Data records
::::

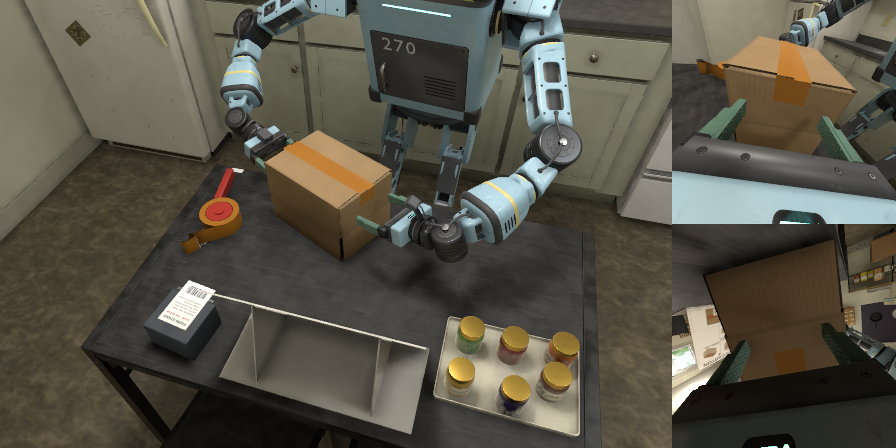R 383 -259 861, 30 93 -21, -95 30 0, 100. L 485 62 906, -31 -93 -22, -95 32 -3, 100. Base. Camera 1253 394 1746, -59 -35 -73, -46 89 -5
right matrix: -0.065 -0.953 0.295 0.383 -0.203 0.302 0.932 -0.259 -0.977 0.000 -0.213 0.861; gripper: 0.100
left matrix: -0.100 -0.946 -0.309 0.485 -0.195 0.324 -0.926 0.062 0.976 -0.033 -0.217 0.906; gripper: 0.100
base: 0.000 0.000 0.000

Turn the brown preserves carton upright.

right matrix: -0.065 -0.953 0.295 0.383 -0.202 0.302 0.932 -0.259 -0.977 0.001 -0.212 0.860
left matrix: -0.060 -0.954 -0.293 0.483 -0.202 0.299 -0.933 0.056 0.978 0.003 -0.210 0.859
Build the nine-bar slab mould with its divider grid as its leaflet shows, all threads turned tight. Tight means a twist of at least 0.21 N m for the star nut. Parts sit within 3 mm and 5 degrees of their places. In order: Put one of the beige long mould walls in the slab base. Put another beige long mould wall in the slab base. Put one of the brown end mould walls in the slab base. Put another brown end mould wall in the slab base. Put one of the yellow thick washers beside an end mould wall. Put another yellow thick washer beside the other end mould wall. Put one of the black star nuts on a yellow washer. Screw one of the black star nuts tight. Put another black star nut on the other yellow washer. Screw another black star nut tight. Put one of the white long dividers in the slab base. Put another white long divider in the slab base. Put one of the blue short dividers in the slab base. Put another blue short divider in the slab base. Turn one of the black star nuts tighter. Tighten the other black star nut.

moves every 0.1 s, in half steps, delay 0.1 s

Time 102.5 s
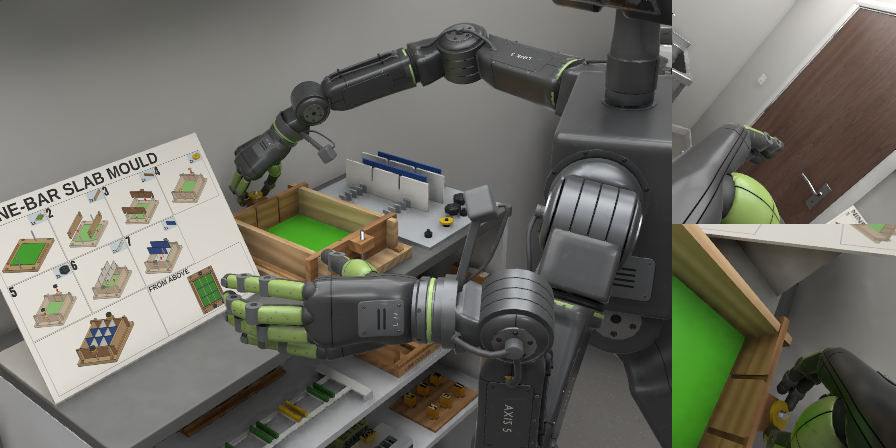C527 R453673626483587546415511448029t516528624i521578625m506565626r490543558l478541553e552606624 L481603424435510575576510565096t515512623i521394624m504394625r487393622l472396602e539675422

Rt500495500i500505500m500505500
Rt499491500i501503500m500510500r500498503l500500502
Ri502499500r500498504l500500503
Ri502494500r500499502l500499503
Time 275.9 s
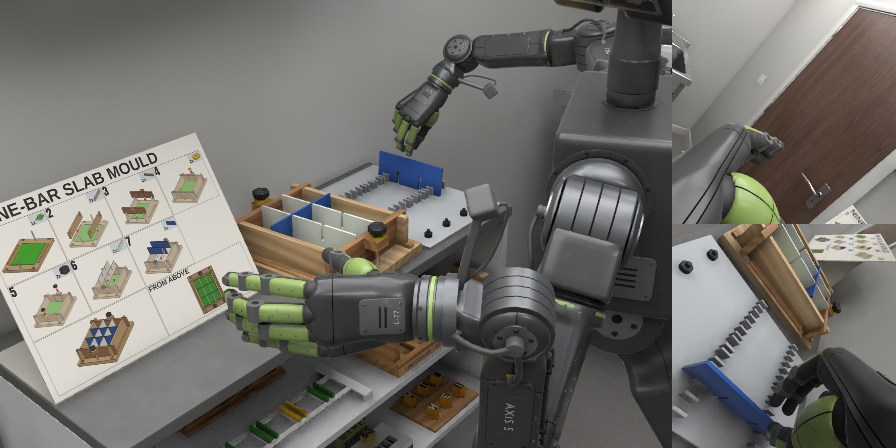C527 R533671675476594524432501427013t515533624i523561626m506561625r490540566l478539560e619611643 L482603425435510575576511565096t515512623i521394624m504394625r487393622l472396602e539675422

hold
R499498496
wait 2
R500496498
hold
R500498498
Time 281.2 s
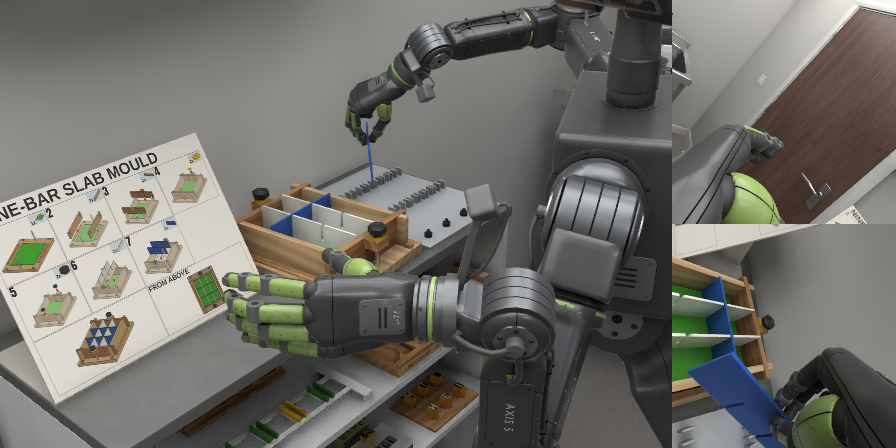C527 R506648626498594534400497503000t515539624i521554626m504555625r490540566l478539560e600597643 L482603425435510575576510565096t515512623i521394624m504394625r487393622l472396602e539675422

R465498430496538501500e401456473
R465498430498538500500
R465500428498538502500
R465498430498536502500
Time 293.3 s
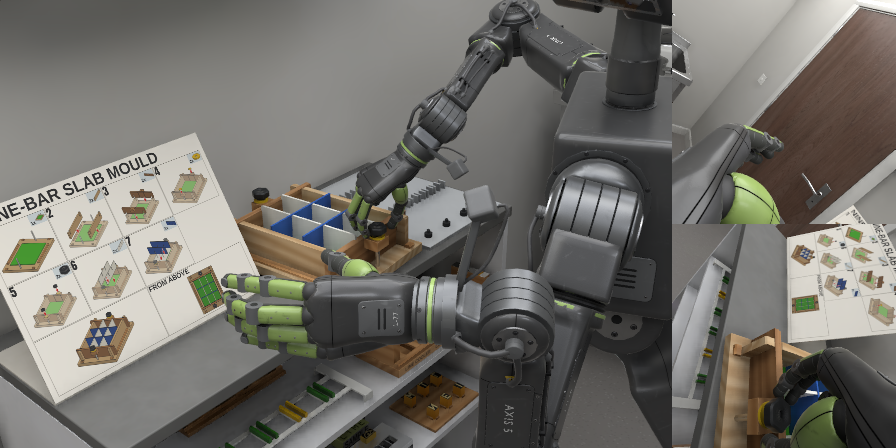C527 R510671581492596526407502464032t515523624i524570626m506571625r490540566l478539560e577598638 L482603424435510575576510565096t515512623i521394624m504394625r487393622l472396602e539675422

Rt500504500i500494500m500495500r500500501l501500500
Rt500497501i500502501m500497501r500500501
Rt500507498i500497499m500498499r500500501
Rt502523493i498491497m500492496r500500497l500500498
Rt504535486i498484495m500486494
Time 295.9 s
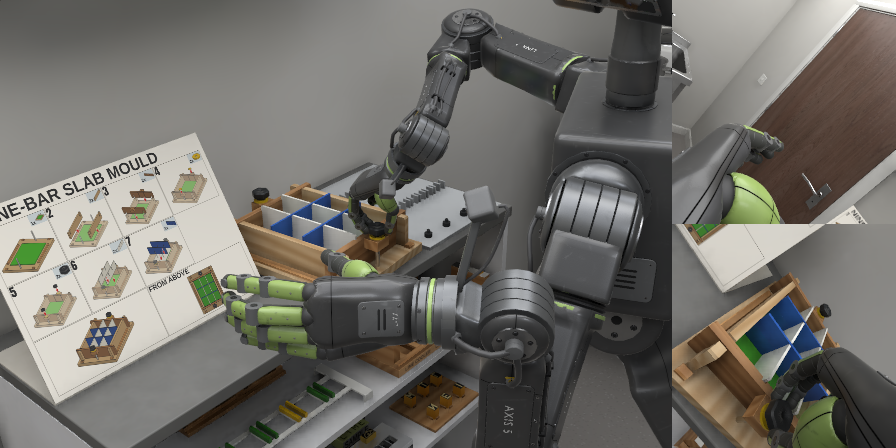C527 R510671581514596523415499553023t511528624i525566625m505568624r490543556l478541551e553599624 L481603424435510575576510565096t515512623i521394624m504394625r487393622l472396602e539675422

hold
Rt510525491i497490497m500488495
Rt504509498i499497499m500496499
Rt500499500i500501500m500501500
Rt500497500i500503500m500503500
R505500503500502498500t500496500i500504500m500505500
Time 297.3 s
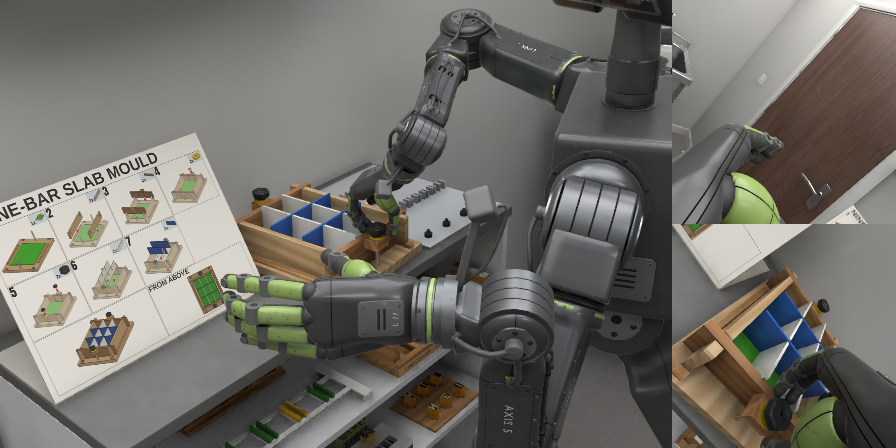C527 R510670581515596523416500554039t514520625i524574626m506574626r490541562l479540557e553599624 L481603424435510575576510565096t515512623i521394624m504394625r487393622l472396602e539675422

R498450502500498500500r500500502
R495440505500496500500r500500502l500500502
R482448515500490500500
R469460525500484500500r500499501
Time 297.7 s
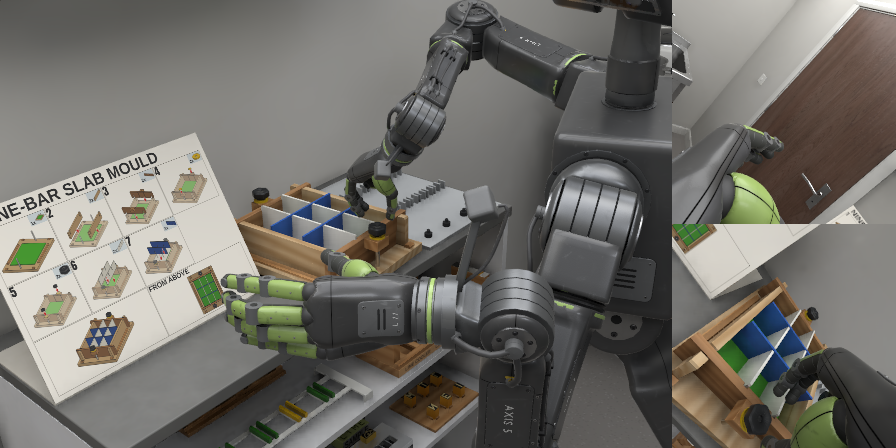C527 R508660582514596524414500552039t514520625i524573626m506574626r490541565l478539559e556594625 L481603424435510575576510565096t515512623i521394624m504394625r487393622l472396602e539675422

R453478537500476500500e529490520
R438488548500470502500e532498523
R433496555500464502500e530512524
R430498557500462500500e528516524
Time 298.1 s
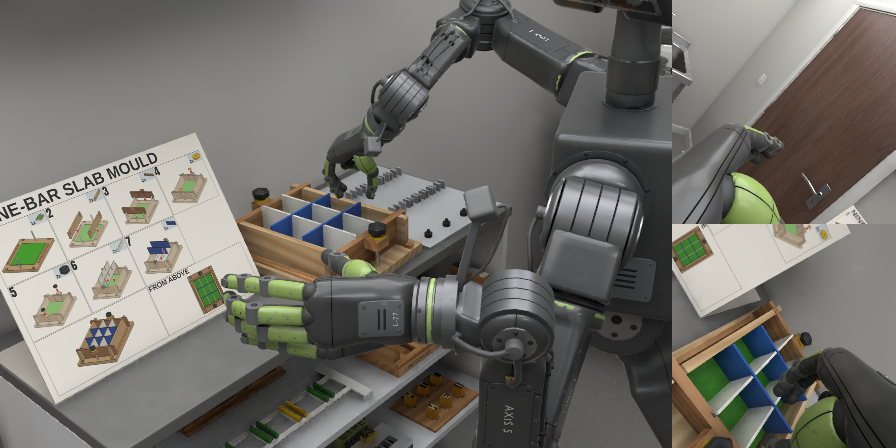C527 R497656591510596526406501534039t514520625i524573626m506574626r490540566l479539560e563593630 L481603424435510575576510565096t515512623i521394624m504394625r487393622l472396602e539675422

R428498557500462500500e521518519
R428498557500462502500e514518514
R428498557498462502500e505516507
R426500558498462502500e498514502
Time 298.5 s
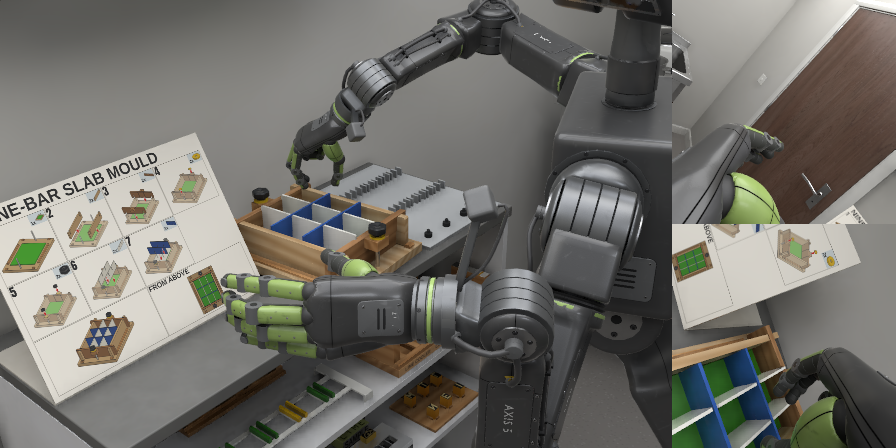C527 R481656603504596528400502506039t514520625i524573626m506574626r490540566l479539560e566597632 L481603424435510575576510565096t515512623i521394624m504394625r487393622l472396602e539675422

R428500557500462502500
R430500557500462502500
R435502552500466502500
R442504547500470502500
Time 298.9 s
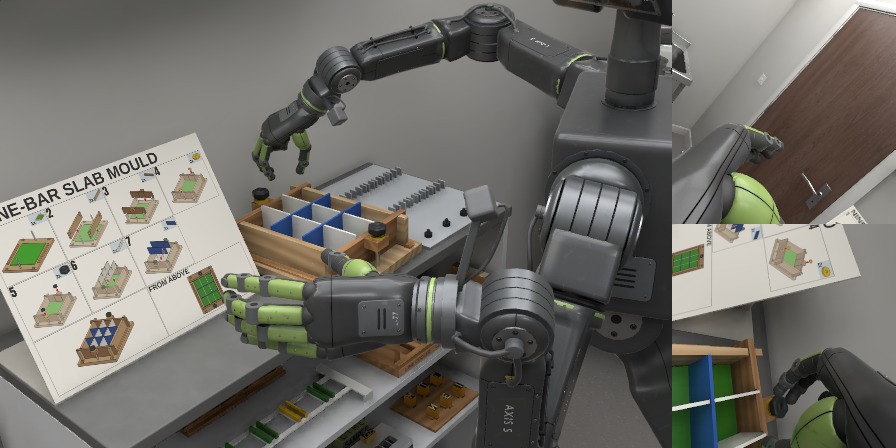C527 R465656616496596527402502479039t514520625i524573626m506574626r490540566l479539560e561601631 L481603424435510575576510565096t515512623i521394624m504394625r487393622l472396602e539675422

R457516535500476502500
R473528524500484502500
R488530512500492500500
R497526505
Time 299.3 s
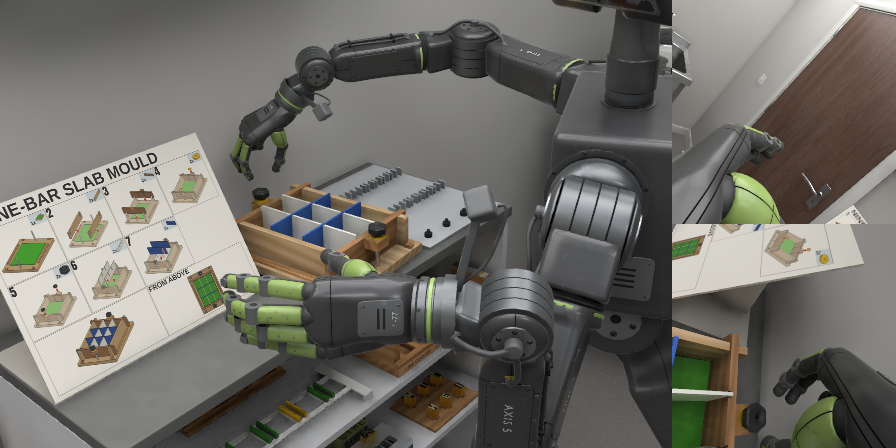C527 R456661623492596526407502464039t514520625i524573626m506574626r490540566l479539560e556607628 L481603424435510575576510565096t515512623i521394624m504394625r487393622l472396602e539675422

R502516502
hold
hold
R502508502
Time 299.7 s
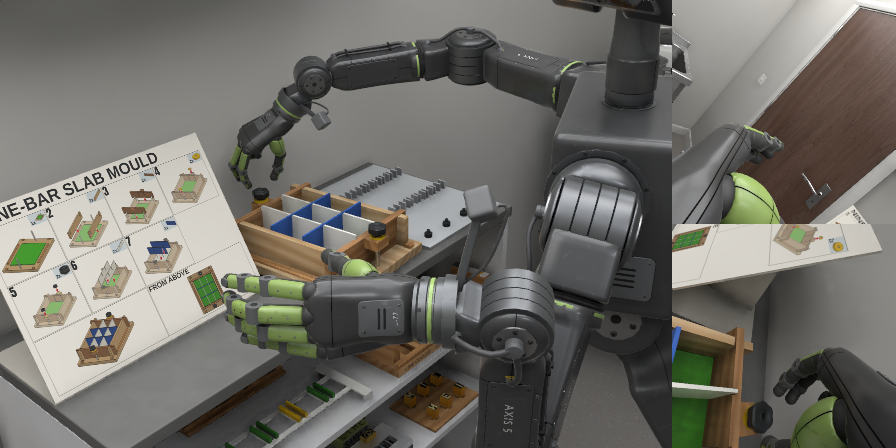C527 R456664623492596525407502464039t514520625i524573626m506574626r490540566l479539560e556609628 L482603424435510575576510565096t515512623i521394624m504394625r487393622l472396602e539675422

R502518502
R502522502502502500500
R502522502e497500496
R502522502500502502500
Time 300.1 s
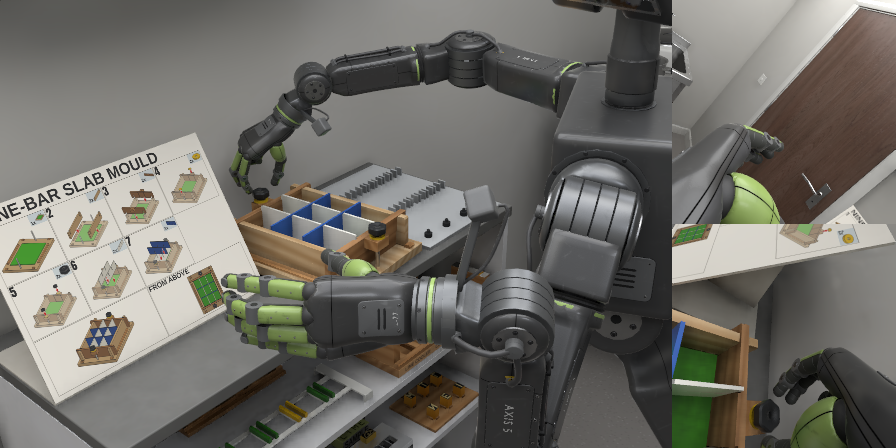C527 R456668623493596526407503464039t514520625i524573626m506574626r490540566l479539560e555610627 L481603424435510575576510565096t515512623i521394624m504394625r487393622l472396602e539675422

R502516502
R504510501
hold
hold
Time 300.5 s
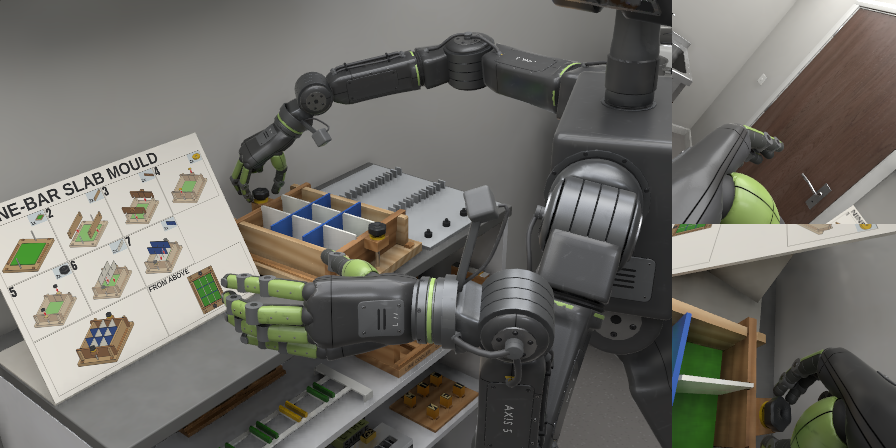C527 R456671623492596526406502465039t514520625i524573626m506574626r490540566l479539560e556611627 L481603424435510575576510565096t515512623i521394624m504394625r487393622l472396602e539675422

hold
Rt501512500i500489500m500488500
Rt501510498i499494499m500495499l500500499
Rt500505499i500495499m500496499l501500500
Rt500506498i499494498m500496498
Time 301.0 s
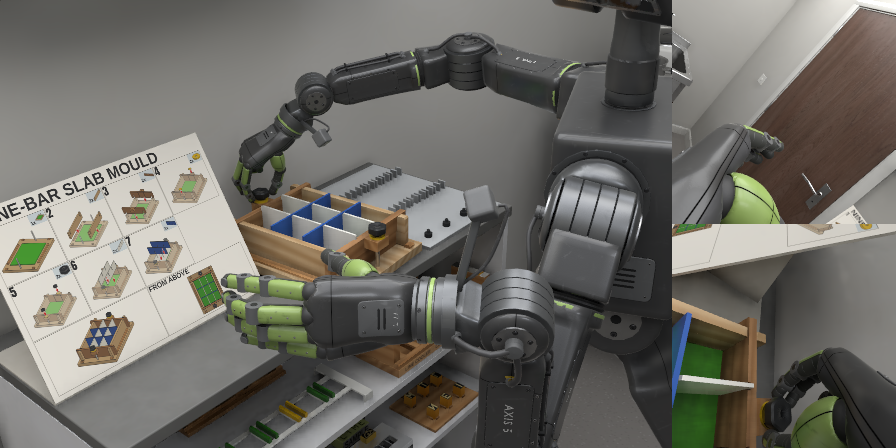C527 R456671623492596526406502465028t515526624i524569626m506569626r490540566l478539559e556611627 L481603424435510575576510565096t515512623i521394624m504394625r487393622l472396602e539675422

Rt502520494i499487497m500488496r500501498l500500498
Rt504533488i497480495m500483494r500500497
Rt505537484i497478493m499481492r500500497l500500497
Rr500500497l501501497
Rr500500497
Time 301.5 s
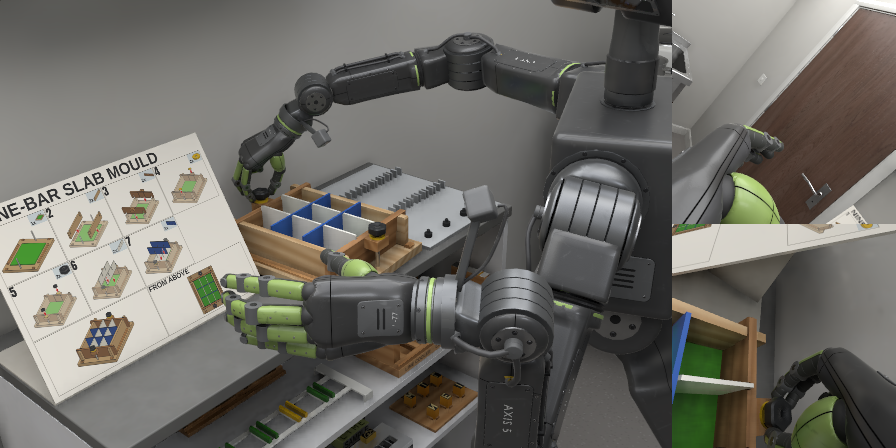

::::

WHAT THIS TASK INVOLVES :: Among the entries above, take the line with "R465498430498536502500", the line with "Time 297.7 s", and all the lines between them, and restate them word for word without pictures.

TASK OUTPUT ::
R465498430498536502500
Time 293.3 s
C527 R510671581492596526407502464032t515523624i524570626m506571625r490540566l478539560e577598638 L482603424435510575576510565096t515512623i521394624m504394625r487393622l472396602e539675422

Rt500504500i500494500m500495500r500500501l501500500
Rt500497501i500502501m500497501r500500501
Rt500507498i500497499m500498499r500500501
Rt502523493i498491497m500492496r500500497l500500498
Rt504535486i498484495m500486494
Time 295.9 s
C527 R510671581514596523415499553023t511528624i525566625m505568624r490543556l478541551e553599624 L481603424435510575576510565096t515512623i521394624m504394625r487393622l472396602e539675422

hold
Rt510525491i497490497m500488495
Rt504509498i499497499m500496499
Rt500499500i500501500m500501500
Rt500497500i500503500m500503500
R505500503500502498500t500496500i500504500m500505500
Time 297.3 s
C527 R510670581515596523416500554039t514520625i524574626m506574626r490541562l479540557e553599624 L481603424435510575576510565096t515512623i521394624m504394625r487393622l472396602e539675422

R498450502500498500500r500500502
R495440505500496500500r500500502l500500502
R482448515500490500500
R469460525500484500500r500499501
Time 297.7 s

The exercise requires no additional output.